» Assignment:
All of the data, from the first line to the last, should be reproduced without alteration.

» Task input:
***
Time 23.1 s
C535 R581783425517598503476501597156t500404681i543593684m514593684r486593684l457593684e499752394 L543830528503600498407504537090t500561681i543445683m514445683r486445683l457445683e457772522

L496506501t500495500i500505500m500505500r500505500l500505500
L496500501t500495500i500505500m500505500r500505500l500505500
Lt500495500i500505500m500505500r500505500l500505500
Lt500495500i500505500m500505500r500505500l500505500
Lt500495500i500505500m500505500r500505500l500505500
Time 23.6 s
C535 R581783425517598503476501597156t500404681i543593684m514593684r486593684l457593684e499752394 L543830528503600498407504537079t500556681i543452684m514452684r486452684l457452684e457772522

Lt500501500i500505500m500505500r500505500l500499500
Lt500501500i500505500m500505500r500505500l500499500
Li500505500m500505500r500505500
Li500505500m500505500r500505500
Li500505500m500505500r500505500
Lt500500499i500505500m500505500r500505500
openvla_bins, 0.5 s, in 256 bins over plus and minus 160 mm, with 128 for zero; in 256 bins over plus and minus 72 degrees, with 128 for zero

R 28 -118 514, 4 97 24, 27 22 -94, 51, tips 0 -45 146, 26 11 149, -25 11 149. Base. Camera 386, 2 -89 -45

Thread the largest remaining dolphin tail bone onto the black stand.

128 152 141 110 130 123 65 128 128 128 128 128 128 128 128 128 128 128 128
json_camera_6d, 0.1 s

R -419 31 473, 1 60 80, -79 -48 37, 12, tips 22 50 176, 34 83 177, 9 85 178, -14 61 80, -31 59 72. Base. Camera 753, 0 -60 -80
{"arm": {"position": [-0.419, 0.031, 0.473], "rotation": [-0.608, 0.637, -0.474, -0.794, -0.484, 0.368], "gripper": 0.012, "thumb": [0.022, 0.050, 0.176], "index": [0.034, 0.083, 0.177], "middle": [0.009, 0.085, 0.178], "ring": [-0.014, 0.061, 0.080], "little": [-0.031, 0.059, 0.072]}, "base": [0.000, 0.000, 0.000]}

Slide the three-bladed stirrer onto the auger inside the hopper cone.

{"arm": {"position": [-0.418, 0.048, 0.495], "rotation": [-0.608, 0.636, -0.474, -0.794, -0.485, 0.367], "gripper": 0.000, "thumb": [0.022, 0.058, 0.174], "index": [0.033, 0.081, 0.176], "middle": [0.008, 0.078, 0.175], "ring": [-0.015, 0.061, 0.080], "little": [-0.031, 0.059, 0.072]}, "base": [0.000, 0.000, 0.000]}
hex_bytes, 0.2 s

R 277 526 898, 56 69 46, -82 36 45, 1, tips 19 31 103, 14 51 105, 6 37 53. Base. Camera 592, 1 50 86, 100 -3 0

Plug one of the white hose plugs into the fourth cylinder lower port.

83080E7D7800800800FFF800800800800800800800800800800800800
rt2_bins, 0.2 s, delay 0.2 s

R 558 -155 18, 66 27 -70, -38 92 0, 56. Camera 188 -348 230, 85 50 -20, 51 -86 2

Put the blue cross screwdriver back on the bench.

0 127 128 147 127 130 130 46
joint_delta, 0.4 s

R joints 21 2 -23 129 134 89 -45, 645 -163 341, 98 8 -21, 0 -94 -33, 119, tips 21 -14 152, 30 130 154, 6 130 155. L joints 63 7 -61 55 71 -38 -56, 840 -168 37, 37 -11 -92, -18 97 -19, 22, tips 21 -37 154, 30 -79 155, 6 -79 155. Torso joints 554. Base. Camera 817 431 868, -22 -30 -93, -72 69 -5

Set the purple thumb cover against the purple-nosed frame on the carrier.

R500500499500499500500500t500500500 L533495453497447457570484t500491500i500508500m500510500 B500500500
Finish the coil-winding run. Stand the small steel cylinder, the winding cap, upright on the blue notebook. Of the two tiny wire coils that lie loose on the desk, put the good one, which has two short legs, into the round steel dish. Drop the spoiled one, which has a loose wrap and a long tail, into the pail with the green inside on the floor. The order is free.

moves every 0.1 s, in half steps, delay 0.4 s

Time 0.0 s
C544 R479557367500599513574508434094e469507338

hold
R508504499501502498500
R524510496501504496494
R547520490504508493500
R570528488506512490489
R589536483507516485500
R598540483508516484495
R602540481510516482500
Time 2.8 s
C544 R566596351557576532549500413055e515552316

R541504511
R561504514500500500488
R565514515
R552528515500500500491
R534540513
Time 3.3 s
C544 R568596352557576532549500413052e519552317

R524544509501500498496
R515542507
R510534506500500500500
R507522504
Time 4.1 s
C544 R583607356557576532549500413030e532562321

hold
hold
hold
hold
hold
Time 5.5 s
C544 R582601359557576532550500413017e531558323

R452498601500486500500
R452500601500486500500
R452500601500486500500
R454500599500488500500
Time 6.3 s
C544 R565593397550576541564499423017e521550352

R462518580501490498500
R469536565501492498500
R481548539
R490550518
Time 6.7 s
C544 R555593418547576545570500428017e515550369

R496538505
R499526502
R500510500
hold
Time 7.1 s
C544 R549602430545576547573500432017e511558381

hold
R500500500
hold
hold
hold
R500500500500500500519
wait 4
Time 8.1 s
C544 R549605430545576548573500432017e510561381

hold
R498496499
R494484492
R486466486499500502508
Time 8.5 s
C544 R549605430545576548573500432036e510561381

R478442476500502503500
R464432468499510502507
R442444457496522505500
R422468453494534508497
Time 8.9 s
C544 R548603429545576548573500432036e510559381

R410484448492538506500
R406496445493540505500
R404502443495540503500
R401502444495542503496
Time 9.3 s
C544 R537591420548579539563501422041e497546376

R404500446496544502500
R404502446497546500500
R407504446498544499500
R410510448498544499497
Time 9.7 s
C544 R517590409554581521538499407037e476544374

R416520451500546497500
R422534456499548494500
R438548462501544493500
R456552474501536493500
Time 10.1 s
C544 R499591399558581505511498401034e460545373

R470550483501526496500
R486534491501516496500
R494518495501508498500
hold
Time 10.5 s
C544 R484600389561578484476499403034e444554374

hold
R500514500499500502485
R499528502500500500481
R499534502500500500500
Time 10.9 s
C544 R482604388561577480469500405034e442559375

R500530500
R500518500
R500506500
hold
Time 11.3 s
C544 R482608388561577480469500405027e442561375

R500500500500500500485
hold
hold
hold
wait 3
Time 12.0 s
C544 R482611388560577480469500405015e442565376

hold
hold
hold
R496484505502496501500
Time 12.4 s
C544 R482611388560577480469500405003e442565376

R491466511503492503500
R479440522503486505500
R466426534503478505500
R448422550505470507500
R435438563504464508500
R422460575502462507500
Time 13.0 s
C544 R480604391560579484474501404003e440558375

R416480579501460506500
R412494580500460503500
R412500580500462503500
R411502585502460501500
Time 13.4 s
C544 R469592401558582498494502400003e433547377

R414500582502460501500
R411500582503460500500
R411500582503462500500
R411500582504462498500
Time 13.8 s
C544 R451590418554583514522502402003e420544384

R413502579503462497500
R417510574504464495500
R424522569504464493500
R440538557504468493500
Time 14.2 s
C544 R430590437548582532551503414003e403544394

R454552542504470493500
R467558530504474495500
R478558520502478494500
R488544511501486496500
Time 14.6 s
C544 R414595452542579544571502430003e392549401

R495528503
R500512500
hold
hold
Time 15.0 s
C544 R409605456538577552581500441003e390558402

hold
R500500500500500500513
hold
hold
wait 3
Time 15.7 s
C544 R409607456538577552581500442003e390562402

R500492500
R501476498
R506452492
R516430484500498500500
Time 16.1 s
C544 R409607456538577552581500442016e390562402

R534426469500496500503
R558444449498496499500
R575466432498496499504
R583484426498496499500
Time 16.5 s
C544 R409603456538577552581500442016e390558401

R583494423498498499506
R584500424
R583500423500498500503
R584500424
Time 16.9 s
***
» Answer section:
Time 23.1 s
C535 R581783425517598503476501597156t500404681i543593684m514593684r486593684l457593684e499752394 L543830528503600498407504537090t500561681i543445683m514445683r486445683l457445683e457772522

L496506501t500495500i500505500m500505500r500505500l500505500
L496500501t500495500i500505500m500505500r500505500l500505500
Lt500495500i500505500m500505500r500505500l500505500
Lt500495500i500505500m500505500r500505500l500505500
Lt500495500i500505500m500505500r500505500l500505500
Time 23.6 s
C535 R581783425517598503476501597156t500404681i543593684m514593684r486593684l457593684e499752394 L543830528503600498407504537079t500556681i543452684m514452684r486452684l457452684e457772522

Lt500501500i500505500m500505500r500505500l500499500
Lt500501500i500505500m500505500r500505500l500499500
Li500505500m500505500r500505500
Li500505500m500505500r500505500
Li500505500m500505500r500505500
Lt500500499i500505500m500505500r500505500
openvla_bins, 0.5 s, in 256 bins over plus and minus 160 mm, with 128 for zero; in 256 bins over plus and minus 72 degrees, with 128 for zero

R 28 -118 514, 4 97 24, 27 22 -94, 51, tips 0 -45 146, 26 11 149, -25 11 149. Base. Camera 386, 2 -89 -45

Thread the largest remaining dolphin tail bone onto the black stand.

128 152 141 110 130 123 65 128 128 128 128 128 128 128 128 128 128 128 128
json_camera_6d, 0.1 s

R -419 31 473, 1 60 80, -79 -48 37, 12, tips 22 50 176, 34 83 177, 9 85 178, -14 61 80, -31 59 72. Base. Camera 753, 0 -60 -80
{"arm": {"position": [-0.419, 0.031, 0.473], "rotation": [-0.608, 0.637, -0.474, -0.794, -0.484, 0.368], "gripper": 0.012, "thumb": [0.022, 0.050, 0.176], "index": [0.034, 0.083, 0.177], "middle": [0.009, 0.085, 0.178], "ring": [-0.014, 0.061, 0.080], "little": [-0.031, 0.059, 0.072]}, "base": [0.000, 0.000, 0.000]}

Slide the three-bladed stirrer onto the auger inside the hopper cone.

{"arm": {"position": [-0.418, 0.048, 0.495], "rotation": [-0.608, 0.636, -0.474, -0.794, -0.485, 0.367], "gripper": 0.000, "thumb": [0.022, 0.058, 0.174], "index": [0.033, 0.081, 0.176], "middle": [0.008, 0.078, 0.175], "ring": [-0.015, 0.061, 0.080], "little": [-0.031, 0.059, 0.072]}, "base": [0.000, 0.000, 0.000]}
hex_bytes, 0.2 s

R 277 526 898, 56 69 46, -82 36 45, 1, tips 19 31 103, 14 51 105, 6 37 53. Base. Camera 592, 1 50 86, 100 -3 0

Plug one of the white hose plugs into the fourth cylinder lower port.

83080E7D7800800800FFF800800800800800800800800800800800800
rt2_bins, 0.2 s, delay 0.2 s

R 558 -155 18, 66 27 -70, -38 92 0, 56. Camera 188 -348 230, 85 50 -20, 51 -86 2

Put the blue cross screwdriver back on the bench.

0 127 128 147 127 130 130 46
joint_delta, 0.4 s

R joints 21 2 -23 129 134 89 -45, 645 -163 341, 98 8 -21, 0 -94 -33, 119, tips 21 -14 152, 30 130 154, 6 130 155. L joints 63 7 -61 55 71 -38 -56, 840 -168 37, 37 -11 -92, -18 97 -19, 22, tips 21 -37 154, 30 -79 155, 6 -79 155. Torso joints 554. Base. Camera 817 431 868, -22 -30 -93, -72 69 -5

Set the purple thumb cover against the purple-nosed frame on the carrier.

R500500499500499500500500t500500500 L533495453497447457570484t500491500i500508500m500510500 B500500500
Finish the coil-winding run. Stand the small steel cylinder, the winding cap, upright on the blue notebook. Of the two tiny wire coils that lie loose on the desk, put the good one, which has two short legs, into the round steel dish. Drop the spoiled one, which has a loose wrap and a long tail, into the pail with the green inside on the floor. The order is free.

moves every 0.1 s, in half steps, delay 0.4 s

Time 0.0 s
C544 R479557367500599513574508434094e469507338

hold
R508504499501502498500
R524510496501504496494
R547520490504508493500
R570528488506512490489
R589536483507516485500
R598540483508516484495
R602540481510516482500
Time 2.8 s
C544 R566596351557576532549500413055e515552316

R541504511
R561504514500500500488
R565514515
R552528515500500500491
R534540513
Time 3.3 s
C544 R568596352557576532549500413052e519552317

R524544509501500498496
R515542507
R510534506500500500500
R507522504
Time 4.1 s
C544 R583607356557576532549500413030e532562321

hold
hold
hold
hold
hold
Time 5.5 s
C544 R582601359557576532550500413017e531558323

R452498601500486500500
R452500601500486500500
R452500601500486500500
R454500599500488500500
Time 6.3 s
C544 R565593397550576541564499423017e521550352

R462518580501490498500
R469536565501492498500
R481548539
R490550518
Time 6.7 s
C544 R555593418547576545570500428017e515550369

R496538505
R499526502
R500510500
hold
Time 7.1 s
C544 R549602430545576547573500432017e511558381

hold
R500500500
hold
hold
hold
R500500500500500500519
wait 4
Time 8.1 s
C544 R549605430545576548573500432017e510561381

hold
R498496499
R494484492
R486466486499500502508
Time 8.5 s
C544 R549605430545576548573500432036e510561381

R478442476500502503500
R464432468499510502507
R442444457496522505500
R422468453494534508497
Time 8.9 s
C544 R548603429545576548573500432036e510559381

R410484448492538506500
R406496445493540505500
R404502443495540503500
R401502444495542503496
Time 9.3 s
C544 R537591420548579539563501422041e497546376

R404500446496544502500
R404502446497546500500
R407504446498544499500
R410510448498544499497
Time 9.7 s
C544 R517590409554581521538499407037e476544374

R416520451500546497500
R422534456499548494500
R438548462501544493500
R456552474501536493500
Time 10.1 s
C544 R499591399558581505511498401034e460545373

R470550483501526496500
R486534491501516496500
R494518495501508498500
hold
Time 10.5 s
C544 R484600389561578484476499403034e444554374

hold
R500514500499500502485
R499528502500500500481
R499534502500500500500
Time 10.9 s
C544 R482604388561577480469500405034e442559375

R500530500
R500518500
R500506500
hold
Time 11.3 s
C544 R482608388561577480469500405027e442561375

R500500500500500500485
hold
hold
hold
wait 3
Time 12.0 s
C544 R482611388560577480469500405015e442565376

hold
hold
hold
R496484505502496501500
Time 12.4 s
C544 R482611388560577480469500405003e442565376

R491466511503492503500
R479440522503486505500
R466426534503478505500
R448422550505470507500
R435438563504464508500
R422460575502462507500
Time 13.0 s
C544 R480604391560579484474501404003e440558375

R416480579501460506500
R412494580500460503500
R412500580500462503500
R411502585502460501500
Time 13.4 s
C544 R469592401558582498494502400003e433547377

R414500582502460501500
R411500582503460500500
R411500582503462500500
R411500582504462498500
Time 13.8 s
C544 R451590418554583514522502402003e420544384

R413502579503462497500
R417510574504464495500
R424522569504464493500
R440538557504468493500
Time 14.2 s
C544 R430590437548582532551503414003e403544394

R454552542504470493500
R467558530504474495500
R478558520502478494500
R488544511501486496500
Time 14.6 s
C544 R414595452542579544571502430003e392549401

R495528503
R500512500
hold
hold
Time 15.0 s
C544 R409605456538577552581500441003e390558402

hold
R500500500500500500513
hold
hold
wait 3
Time 15.7 s
C544 R409607456538577552581500442003e390562402

R500492500
R501476498
R506452492
R516430484500498500500
Time 16.1 s
C544 R409607456538577552581500442016e390562402

R534426469500496500503
R558444449498496499500
R575466432498496499504
R583484426498496499500
Time 16.5 s
C544 R409603456538577552581500442016e390558401

R583494423498498499506
R584500424
R583500423500498500503
R584500424
Time 16.9 s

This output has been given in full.